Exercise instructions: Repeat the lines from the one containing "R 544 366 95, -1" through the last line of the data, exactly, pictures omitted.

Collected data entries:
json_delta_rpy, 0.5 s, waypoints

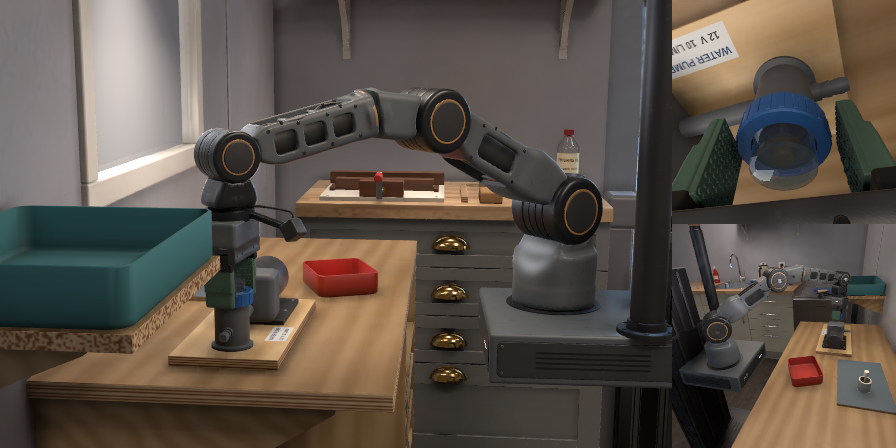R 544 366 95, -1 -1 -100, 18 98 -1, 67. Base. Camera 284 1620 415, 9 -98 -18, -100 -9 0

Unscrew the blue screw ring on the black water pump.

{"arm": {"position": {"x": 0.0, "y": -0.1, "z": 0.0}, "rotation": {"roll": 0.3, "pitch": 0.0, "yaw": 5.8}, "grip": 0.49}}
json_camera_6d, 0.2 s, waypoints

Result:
R 544 366 95, -1 -1 -100, 18 98 -1, 67. Base. Camera 284 1620 415, 9 -98 -18, -100 -9 0

Unscrew the blue screw ring on the black water pump.

{"arm": {"position": {"x": 0.0, "y": -0.1, "z": 0.0}, "rotation": {"roll": 0.3, "pitch": 0.0, "yaw": 5.8}, "grip": 0.49}}
json_camera_6d, 0.2 s, waypoints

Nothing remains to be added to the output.